Ex: I click a button, upload the image, click to upload and go to a folder for example: C:\ASP\sistema\imagens.

html asp

  • So I guess you just want to choose the destination folder. I found this, take a look. http://www.aurigma.com/docs/iu7/uploading-folders-in-aspnet.htm

  • ASP classic is totally different from ASP.NET @Cesarmiguel, I think your comment will not help the boy...

  • Ah okok, I didn’t know :)

2 answers

2


In classic ASP you have no way to access the method Request.Form directly when you are receiving from a post with type multipart/form-data, then to interpret the data, it is necessary to parse the information sent, a project that can help you is the Pure ASP Upload which will help you in this task, or else you can install components on your server like the ASP Upload that will add a class that allows you to interpret this type of form and save its contents to the server.
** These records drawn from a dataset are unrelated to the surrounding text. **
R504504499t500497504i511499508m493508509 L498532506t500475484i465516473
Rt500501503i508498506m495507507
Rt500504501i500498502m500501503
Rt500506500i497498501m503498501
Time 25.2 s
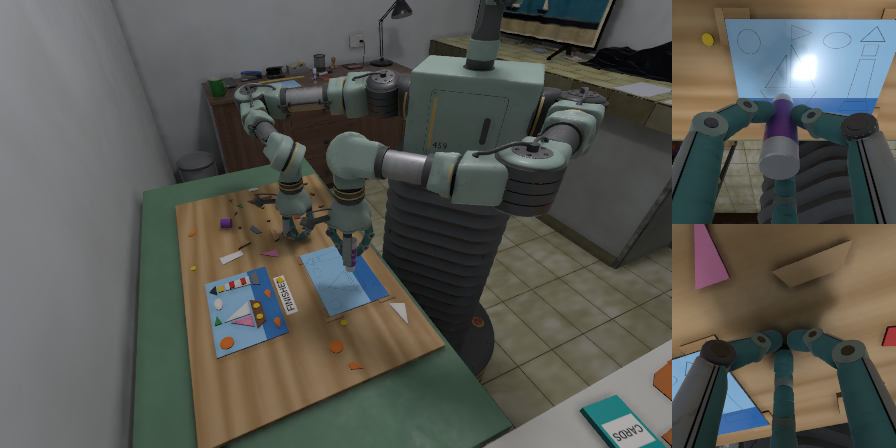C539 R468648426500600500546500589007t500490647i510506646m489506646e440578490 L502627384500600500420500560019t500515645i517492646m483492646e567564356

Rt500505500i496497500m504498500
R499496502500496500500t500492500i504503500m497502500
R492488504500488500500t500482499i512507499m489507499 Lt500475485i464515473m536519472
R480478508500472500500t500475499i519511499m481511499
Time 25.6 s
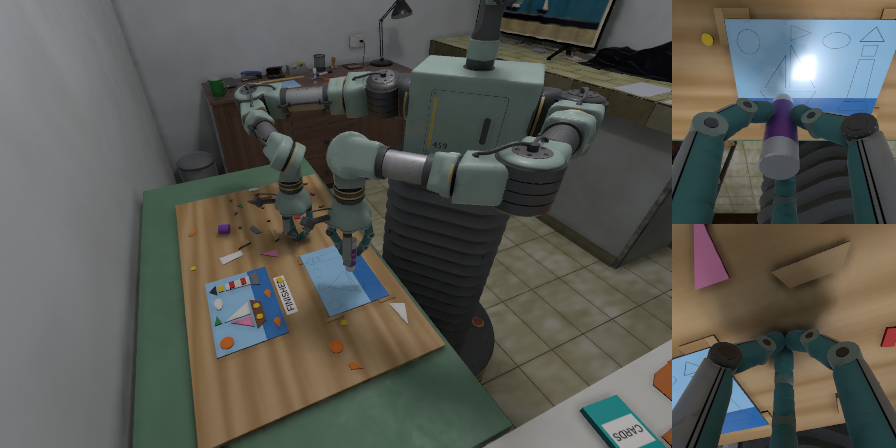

This code is written in VB5, so if your server is not up to date with VB, you will need to update it to work.

Pure ASP Upload source code:

<%
'***************************************
' File:   Upload.asp
' Author: Jacob "Beezle" Gilley
' Email:  [email protected]
' Date:   12/07/2000
' Comments: The code for the Upload, CByteString, 
'           CWideString subroutines was originally 
'           written by Philippe Collignon...or so 
'           he claims. Also, I am not responsible
'           for any ill effects this script may
'           cause and provide this script "AS IS".
'           Enjoy!
'****************************************

Class FileUploader
    Public  Files
    Private mcolFormElem

    Private Sub Class_Initialize()
        Set Files = Server.CreateObject("Scripting.Dictionary")
        Set mcolFormElem = Server.CreateObject("Scripting.Dictionary")
    End Sub

    Private Sub Class_Terminate()
        If IsObject(Files) Then
            Files.RemoveAll()
            Set Files = Nothing
        End If
        If IsObject(mcolFormElem) Then
            mcolFormElem.RemoveAll()
            Set mcolFormElem = Nothing
        End If
    End Sub

    Public Property Get Form(sIndex)
        Form = ""
        If mcolFormElem.Exists(LCase(sIndex)) Then Form = mcolFormElem.Item(LCase(sIndex))
    End Property

    Public Default Sub Upload()
        Dim biData, sInputName
        Dim nPosBegin, nPosEnd, nPos, vDataBounds, nDataBoundPos
        Dim nPosFile, nPosBound

        biData = Request.BinaryRead(Request.TotalBytes)
        nPosBegin = 1
        nPosEnd = InstrB(nPosBegin, biData, CByteString(Chr(13)))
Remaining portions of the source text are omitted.